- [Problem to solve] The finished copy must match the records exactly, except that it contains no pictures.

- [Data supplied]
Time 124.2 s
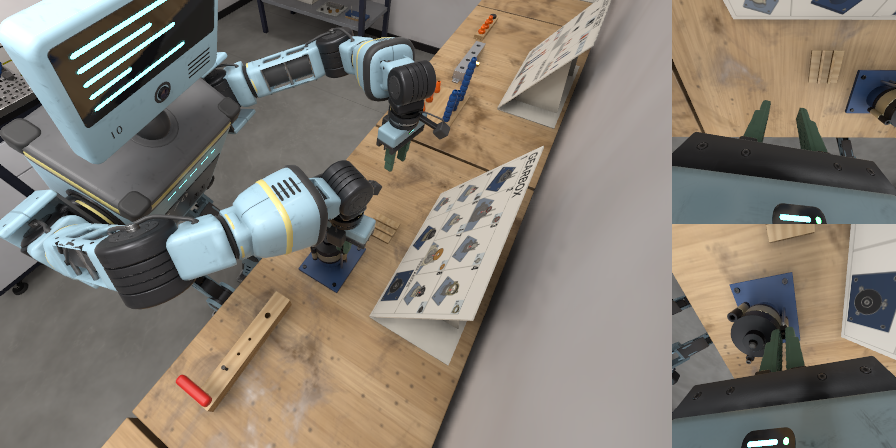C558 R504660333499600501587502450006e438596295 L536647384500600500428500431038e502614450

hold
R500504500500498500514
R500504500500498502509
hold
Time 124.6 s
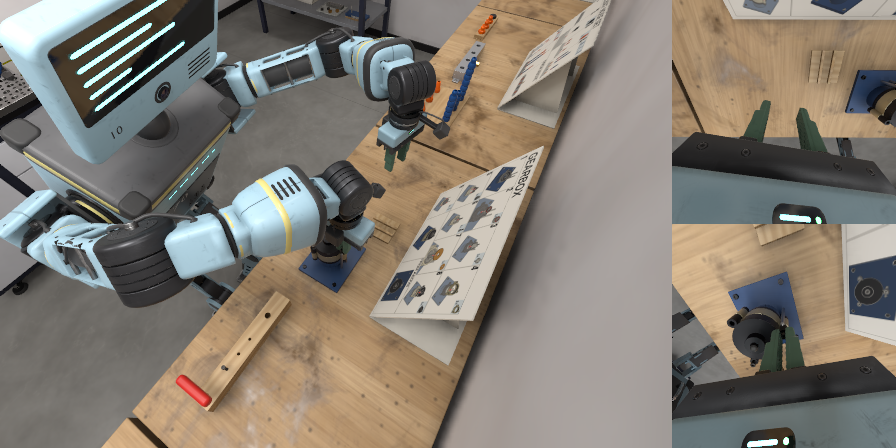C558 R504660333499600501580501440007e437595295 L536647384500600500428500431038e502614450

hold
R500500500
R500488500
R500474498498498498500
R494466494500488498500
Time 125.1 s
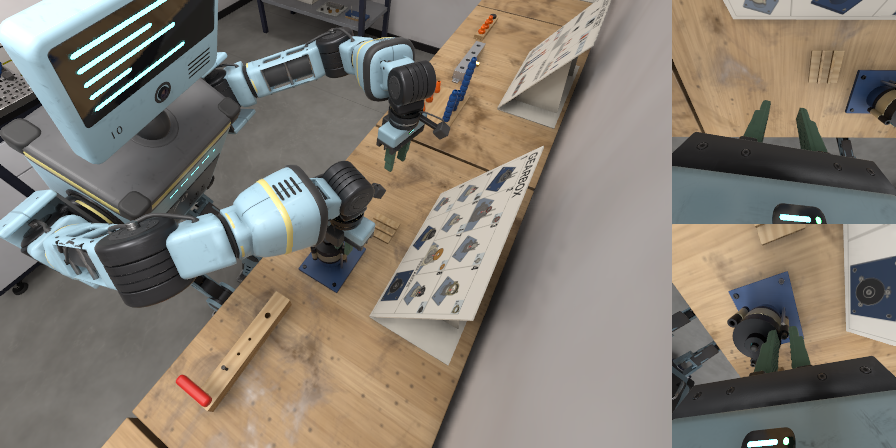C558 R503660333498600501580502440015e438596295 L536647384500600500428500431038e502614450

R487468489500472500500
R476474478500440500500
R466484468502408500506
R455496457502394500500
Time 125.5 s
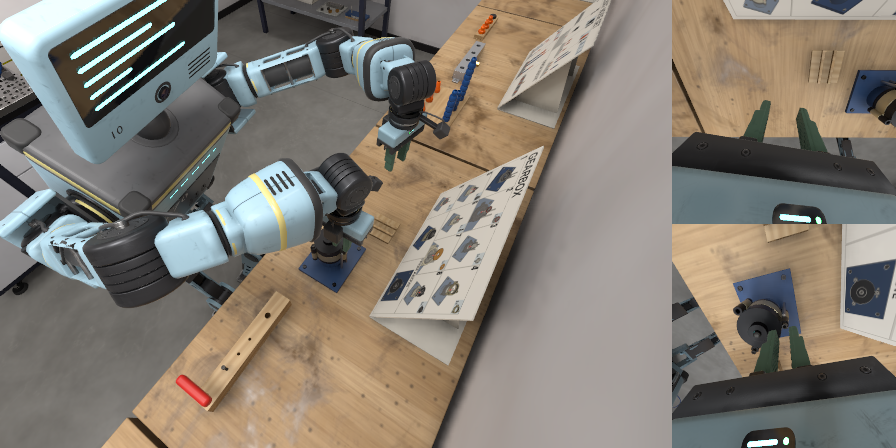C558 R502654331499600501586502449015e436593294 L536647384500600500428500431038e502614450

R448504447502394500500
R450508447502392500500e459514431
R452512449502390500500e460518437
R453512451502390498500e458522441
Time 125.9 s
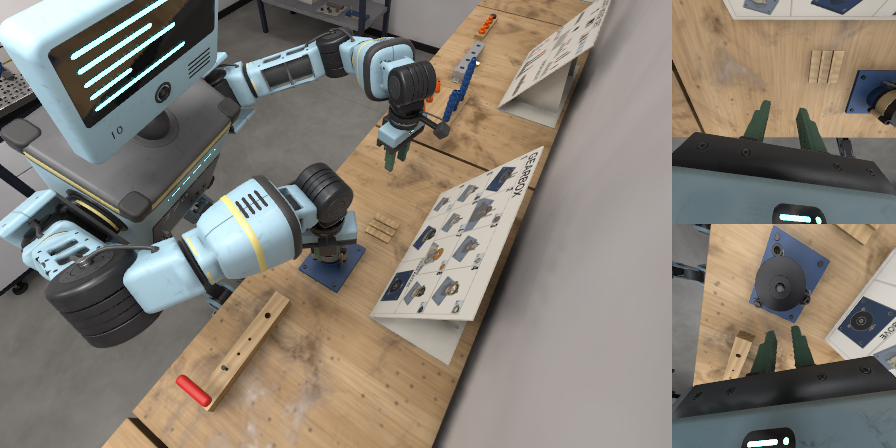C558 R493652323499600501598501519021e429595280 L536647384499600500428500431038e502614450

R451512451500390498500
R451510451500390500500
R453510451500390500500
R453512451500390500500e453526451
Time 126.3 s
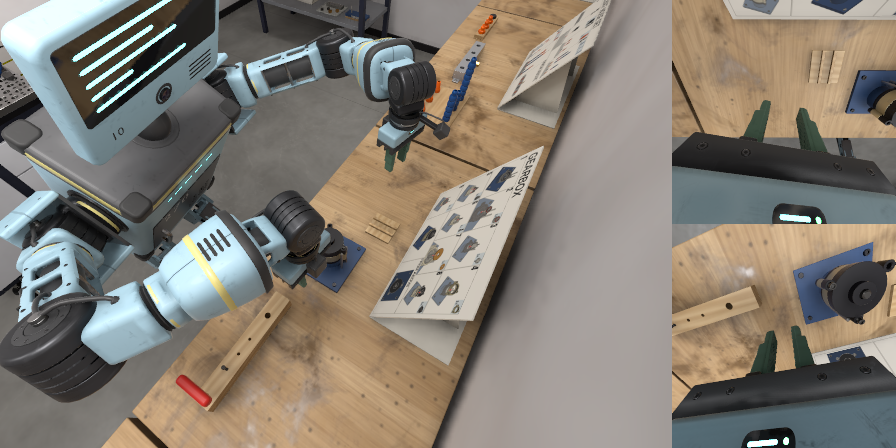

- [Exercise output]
Time 124.2 s
C558 R504660333499600501587502450006e438596295 L536647384500600500428500431038e502614450

hold
R500504500500498500514
R500504500500498502509
hold
Time 124.6 s
C558 R504660333499600501580501440007e437595295 L536647384500600500428500431038e502614450

hold
R500500500
R500488500
R500474498498498498500
R494466494500488498500
Time 125.1 s
C558 R503660333498600501580502440015e438596295 L536647384500600500428500431038e502614450

R487468489500472500500
R476474478500440500500
R466484468502408500506
R455496457502394500500
Time 125.5 s
C558 R502654331499600501586502449015e436593294 L536647384500600500428500431038e502614450

R448504447502394500500
R450508447502392500500e459514431
R452512449502390500500e460518437
R453512451502390498500e458522441
Time 125.9 s
C558 R493652323499600501598501519021e429595280 L536647384499600500428500431038e502614450

R451512451500390498500
R451510451500390500500
R453510451500390500500
R453512451500390500500e453526451
Time 126.3 s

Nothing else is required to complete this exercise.